Bradley Cooper, the star and co-writer/director of the upcoming third remake of A Star Is Born, said in a recent interview that he was unaware of the sexual harassment allegations against one of the people credited as producer on his movie, the notorious Jon Peters.
On Tuesday, Jezebel published a report detailing several lawsuits filed against Peters (which were largely settled out of court). Warner Bros., the movie’s distributor, then distanced itself from Peters in a statement released to Variety that read: “Jon Peters’ attachment to this property goes as far back as 1976. Legally, we had to honor the contractual obligation in order to make this film.” (Peters previously produced 1976 remake of the film, starring Barbra Streisand and Kris Kristofferson.)
The Producers Guild of America, additionally, confirmed that Peters had not received a P.G.A. mark on the film, which is reserved for the producers with heavy involvement in the making of a film (a useful distinguishing tool, as those credited as producers on films can have a range of involvement on the movies, from being on set daily to never visiting set once). A Hollywood Reporter profile of Peters from 2017 seemed to indicate that he had a hands-on involvement in this movie, often through his own quotes. The piece, written by THR’s deputy film editor Tatiana Siegel, claimed “the chance to remake A Star Is Born… gradually drew him back into the business,” and went as far to contrast his self-reported experience of being banned from the set of 2013’s Man of Steel (on which he was listed as an executive producer) and raking in tens of millions of dollars. “…His days of being paid tens of millions to stay away from a movie probably are in the past,” reads Siegel’s copy. Additionally, the film’s trailer labels this A Star Is Born as, “A Jon Peters/Bill Gerber/Joint Effort Production.”
In an interview on NPR’s Morning Edition, posted Friday, co-host Rachel Martin asked Cooper, “I have to ask you, one of the producers on the film is a man named Jon Peters. He’s been sued multiple times for sexual harassment. The Producers Guild of America announced recently he would no longer be recognized as a producer on his film. [Note: Per Warner Bros., Peters will remain credited as a producer, just not a P.G.A.-certified producer.] But I wonder as a first-time director, did you think, ‘What kind of a culture am I setting here? I’m the boss. I’m the director.’?”
“It’s so true,” Cooper responded. “It’s a great question.” (Note: Cooper did not respond to Jezebel’s request for comment earlier this week, nor did his co-star Lady Gaga, Warner Bros., or Peters).
Cooper went on to say that Peters was credited as producer because of the “grandfather clause of the movie” and said that Peters was not on set.

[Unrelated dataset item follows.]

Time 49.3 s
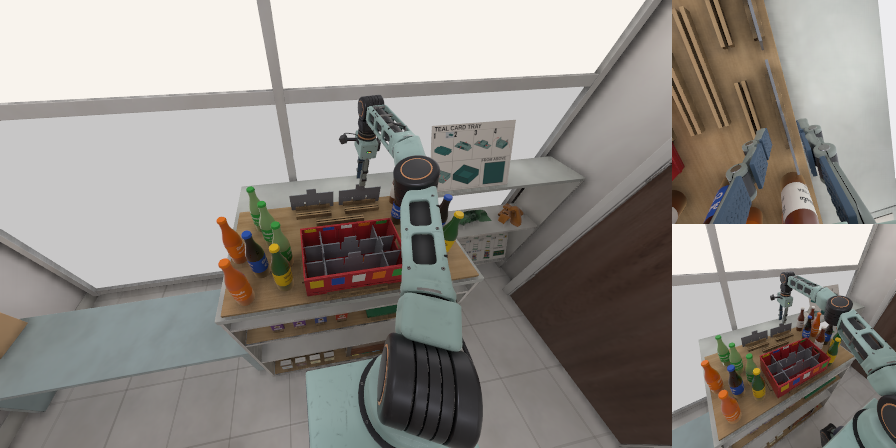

Cooper’s full quote reads:
With this property, there are many writers that come before — if you see the end credits, it’s like, there’s 10 writers. And [Jon Peters] was part of the, I guess, the grandfather clause of the movie, and we had to get his consent in order to make the movie. When you’re at the helm, it’s a huge responsibility. And I guess — I mean, first of all, on the set … you have to create an environment where everybody feels safe. Everybody. And there’s no room for disrespect, nothing. And that’s something that you’d have to ask everybody who was involved, but I feel like that’s the environment I created. Luckily, Jon wasn’t there. And if I had known all those things, I would have done it differently. And I guess it’s … I wanted to make the movie, I knew I had to get consent from him, otherwise there’s no film. But I should have checked. I guess that’s the thing.
He’s right, that’s the thing. Because the fact stands that unless Peters was feeling particularly philanthropic the day he granted his permission as rights holder for this film to be made, he stands to profit from it, whether it was via an up-front deal or will come by way of residuals, as his supposedly astronomical profits from the last two Superman movies did (“He says he took home $80 million to $85 million combined for 2006’s Superman Returns and Zack Snyder’s Man of Steel,” said The Hollywood Reporter). For putting more money in Peters’s pocket, A Star is Born is then, at the very least, a case study in the tenaciously sticky residue that Hollywood’s traditionally harassment-permissive culture has left as it attempts to adopt, promote, and exhibit the principles of #MeToo and #TimesUp.